The video shows StemExpress paid Planned Parenthood solely based on the number of “usable” samples that StemExpress could harvest from PPMM’s abortions, at least an extra $65 per abortion if the customer ordered a fetal organ plus a blood sample. PPMM does over 17,000 abortions a year, and unsealed invoices show PPMM making $25,000 in just 3 months from StemExpress. When asked how much money an abortion clinic could make per year from selling fetal body parts, the founder and CEO of Planned Parenthood partner Advanced Bioscience Resources, Linda Tracy, was forbidden by her lawyer to answer.
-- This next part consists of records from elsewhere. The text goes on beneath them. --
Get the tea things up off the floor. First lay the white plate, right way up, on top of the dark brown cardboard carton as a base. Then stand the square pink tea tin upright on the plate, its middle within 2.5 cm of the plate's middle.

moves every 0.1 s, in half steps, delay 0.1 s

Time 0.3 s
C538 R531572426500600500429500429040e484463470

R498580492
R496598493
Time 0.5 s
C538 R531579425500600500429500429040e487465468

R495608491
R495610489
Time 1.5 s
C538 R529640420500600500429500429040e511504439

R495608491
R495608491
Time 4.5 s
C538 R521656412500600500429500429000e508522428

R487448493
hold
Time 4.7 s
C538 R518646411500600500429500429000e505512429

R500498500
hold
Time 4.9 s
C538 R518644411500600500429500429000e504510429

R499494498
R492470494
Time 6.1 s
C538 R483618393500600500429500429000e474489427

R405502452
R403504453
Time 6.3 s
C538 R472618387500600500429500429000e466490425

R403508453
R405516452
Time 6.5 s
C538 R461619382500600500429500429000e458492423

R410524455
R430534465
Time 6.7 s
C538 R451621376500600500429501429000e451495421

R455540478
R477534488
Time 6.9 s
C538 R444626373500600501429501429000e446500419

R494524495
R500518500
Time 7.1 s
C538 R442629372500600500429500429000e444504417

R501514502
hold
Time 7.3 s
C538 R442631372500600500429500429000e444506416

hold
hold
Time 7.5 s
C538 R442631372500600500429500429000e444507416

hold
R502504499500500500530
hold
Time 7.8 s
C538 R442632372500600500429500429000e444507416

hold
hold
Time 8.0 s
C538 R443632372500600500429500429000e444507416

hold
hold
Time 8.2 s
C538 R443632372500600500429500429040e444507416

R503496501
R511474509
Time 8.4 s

PolitiFact did not mention any of this, nor did it bring up how an Orange County district attorney did what Harris failed to do and, as a result of the investigation, shut down two Planned Parenthood partner companies after they admitted to illegally selling aborted baby body parts.

The fact checker also claimed the “part about Harris going after two pro-life ‘journalists’ is more muddled.” But it confirmed that she did launch the investigation that led to charges with possible jail time for Daleiden and fellow Center for Medical Progress investigator Sandra Merritt.

In 2017, the California attorney general’s office charged Daleiden and Merritt with 15 felony charges related to state privacy and recording laws. Daleiden and Merritt are still fighting for justice in court against current California Attorney General Xavier Becerra, a pro-abortion Democrat who took over after Harris was elected to the U.S. Senate. They could face jail time, if convicted.

According to PolitiFact:

It’s correct that Harris as California’s attorney general never brought charges against Planned Parenthood for this activity. …

Harris was California attorney general when her office started investigating the activities of the anti-abortion activists. She had moved on to the U.S. Senate by the time charges were brought against them for violating state privacy laws.

New documents suggest Harris took direct instructions from Planned Parenthood about the raid before her office agents went into Daleiden’s home and seized computers, video footage and video equipment.

At the same time, Harris was accepting campaign donations and other support from Planned Parenthood. Even the pro-abortion Los Angeles Times editorial board criticized her office for prosecuting the journalists in a way that jeopardizes the freedom of the press, calling it a “disturbing overreach.”

Despite the strong evidence against Planned Parenthood and Harris, Facebook flagged LifeNews.com’s story as “false and misleading.” These supposedly reliable fact checkers are not as reliable as they seem. Their surface investigations seem one sided in favor of abortion activists when they fail to give their readers all the evidence.